Na artikel III worden twee artikelen ingevoegd, luidende:

ARTIKEL IIIA

De Wet verevening pensioenrechten bij scheiding wordt als volgt gewijzigd:

1. In onderdeel b wordt na «tijdstip van scheiding:» ingevoegd: in het geval van een administratieve echtscheiding: de datum van opmaken van de akte van administratieve echtscheiding;.

2. In onderdeel b wordt het woord «ingeval» telkens vervangen door: in het geval.

ARTIKEL IIIB

De Wet rechten burgerlijke stand wordt als volgt gewijzigd:

Aan het eerste lid wordt na onderdeel a, onder verlettering van de onderdelen b, c en d tot c, d en e, een onderdeel ingevoegd, luidende:

b. voor elk afschrift van een akte van administratieve scheiding als bedoeld in artikel 149b van Boek 1 van het Burgerlijk Wetboek;.

Toelichting

De primaire doelstelling van dit amendement is om de verantwoordelijkheid voor de echtscheiding bij de echtgenoten te laten. Het betreft hier alleen de echtgenoten zonder kinderen die het met elkaar eens zijn over de voorwaarden van een overeenkomst als bedoeld in artikel 149c van boek 1. Het gaat daarbij om een zekere dejuridisering van de echtscheiding, waarbij uiteraard altijd de gang naar de rechter mogelijk blijft.
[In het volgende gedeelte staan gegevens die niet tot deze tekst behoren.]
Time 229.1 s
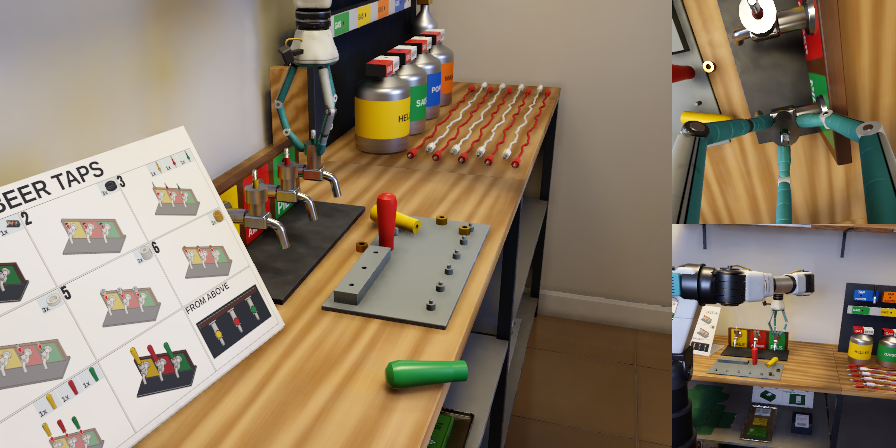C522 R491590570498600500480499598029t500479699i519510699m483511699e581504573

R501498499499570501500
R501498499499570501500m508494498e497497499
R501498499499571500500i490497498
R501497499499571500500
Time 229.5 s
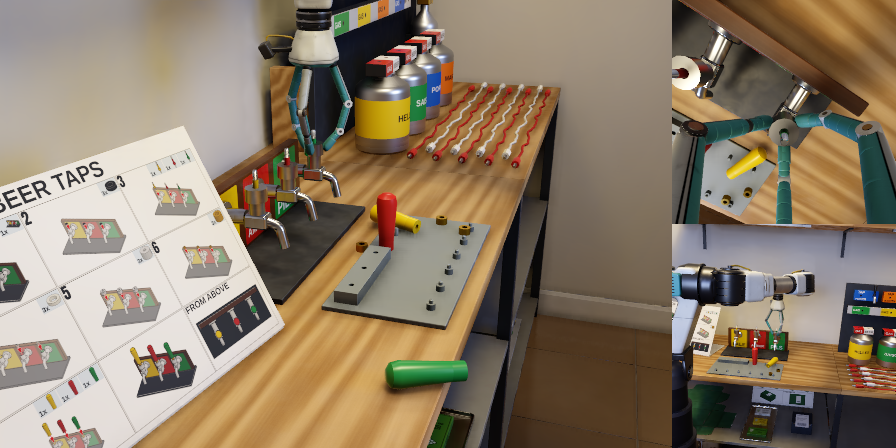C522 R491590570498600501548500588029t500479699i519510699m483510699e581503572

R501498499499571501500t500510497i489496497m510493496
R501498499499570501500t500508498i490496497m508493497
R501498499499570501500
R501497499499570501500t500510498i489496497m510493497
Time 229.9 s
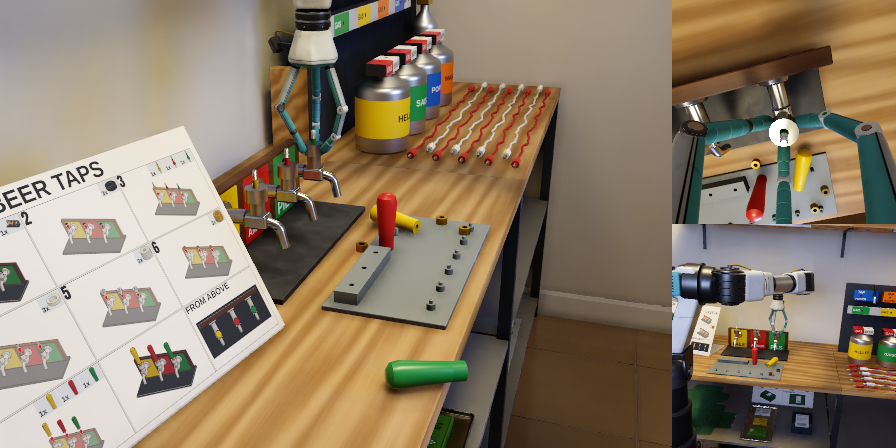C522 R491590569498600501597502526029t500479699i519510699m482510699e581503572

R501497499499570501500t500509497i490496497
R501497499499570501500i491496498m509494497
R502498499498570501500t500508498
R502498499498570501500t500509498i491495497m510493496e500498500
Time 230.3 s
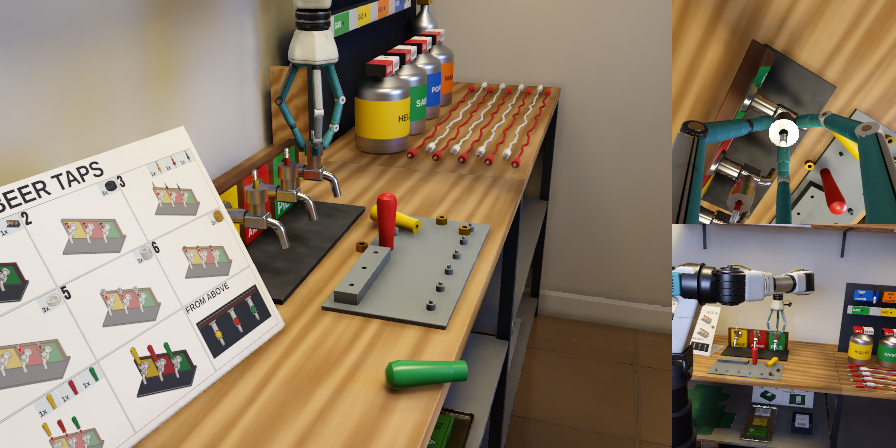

Bij echtscheidingen die door de echtgenoten zelf kunnen worden geregeld is een procedure via de rechtbank overbodig en ongewenst.

Met het amendement wordt beoogd dat echtgenoten zelf aangeven dat het huwelijk duurzaam is ontwricht en dat dat voldoende is om het huwelijk te beëindigen. Zeker als er geen kinderen in het spel zijn is er geen principieel verschil tussen het aangaan en het ontbinden van het huwelijk. Nu er geen taak van de overheid is om het belang van het kind te waarborgen stelt de overheid zich ook terughoudend op bij het ontbinden van een relatie.

Dit amendement beoogt de volgende voordelen te bewerkstelligen:

– een aanzienlijke kostenbesparing voor echtgenoten die in onderling overleg komen tot een overeenkomst aangaande de beëindiging van hun relatie;

– het uitgangspunt is dat een scheiding in beginsel door de echtgenoten zelf kan worden afgewikkeld: zij nemen zelf de verantwoordelijkheid voor het aangaan en beëindigen van hun relatie;

– juist omdat de afspraken door de echtgenoten zelf met hun instemming worden gemaakt, is de kwaliteit van die gemaakte afspraken, en de te verwachten naleving ervan, veel groter;

– de rechter, en andere juridische adviseurs (advocaten, notarissen, scheidingsbemiddelaars), worden niet meer belast met zaken waarin de rechter – en de andere juridische adviseurs – geen toegevoegde waarde bieden.

De hiervoor genoemde (administratieve) echtscheiding kan in veel gevallen ook leiden tot besparingen op de gefinancierde rechthulp.